Snowdar / asv-subtools

An Open Source Tools for Speaker Recognition
Apache License 2.0
597 stars 135 forks source link

Issues about evaluation results (Cavg and EER) of baseline system of OLR2020 Challenge #4

Closed pengyizhou closed 3 years ago

pengyizhou commented 4 years ago

Hi. We want to ask two questions about the evaluation results of OLR2020 Challenge baseline system.

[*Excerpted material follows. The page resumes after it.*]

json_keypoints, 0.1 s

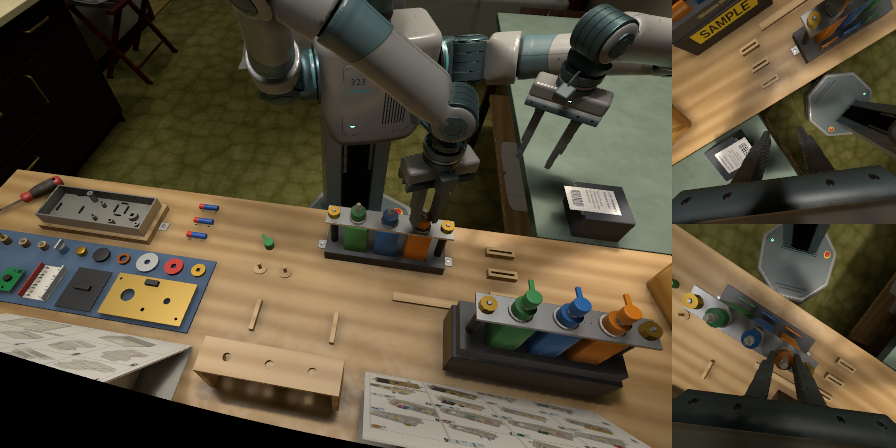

1、Cavg and eer of task1 using test data AP19-OLR-channel

We noticed that in Table 2, the official results of task1 using i-vector is: Cavg--0.2965 EER%--19.40. But we get a results like: Cavg--0.2997, EER%--29.91. We are doubting that is there any probability that the official results have mistakenly put a wrong EER% number into Table 2. Just like the pictures below, we find that the EER number 19.40% present not only in Table2, but Table3, of the same task, and the Cavg and EER in Table3 are not too far different which is opposite to Table2. And in other literatures using Cavg and EER as their evaluation criterion, we also barely see any circumstances that has such a big difference between the two number. We hope the members of official would check the results, thanks! image

2、The way computeCavg.py calculates Cavg in open-set identification task

image We are using the formular like the picture above to calculate Cavg in each task. But we find something that we don't understand in the python code computeCavg.py which gives a prior probability greater than 1 in task2 which is an open-set task. In task1, we have 6 languages in both enrollset and testset, and it gives a prior probability of 0.5 for target-language, and 0.1 for each non-target-languages. There is no problem here. It computes Cavg like image In task2, we have 6 languages in testset but 3 in enrollset. The program sees lang_num as 3, and get prior probability of each non-target-language of 0.25. But what is odd is that the program sees the other 3 languages which are not in enrollment as another non-target-language and gives it a prior probability of 0.25. I have already followed each step of this code and get some of the parameters showed below. The code is like

line 113 p_nontarget = (1 - p_target) / (lang_num - 1)  # lang_num=3, p_nontarget=0.25
line 114 target_cavg[lang] = p_target * p_miss + p_nontarget*sum(p_fa)  # p_fa is a list, length is 3, p_fa[2] represents false alarm probability of the overall of three languages not in enrollset

Finally it computes Cavg like image where Ln(n=3) represents the overall of those languages not in enrollset. So from the formular above, we get an entire prior probability of 0.5+0.25*3=1.25 which is greater than 1. I don't konw is there any misunderstanding on this formular or how the program works...Could you please give us some hints on this?

Sincerely Yizhou Peng

Snowdar commented 4 years ago

Hi, thank you for finding out these problems and we have fixed them.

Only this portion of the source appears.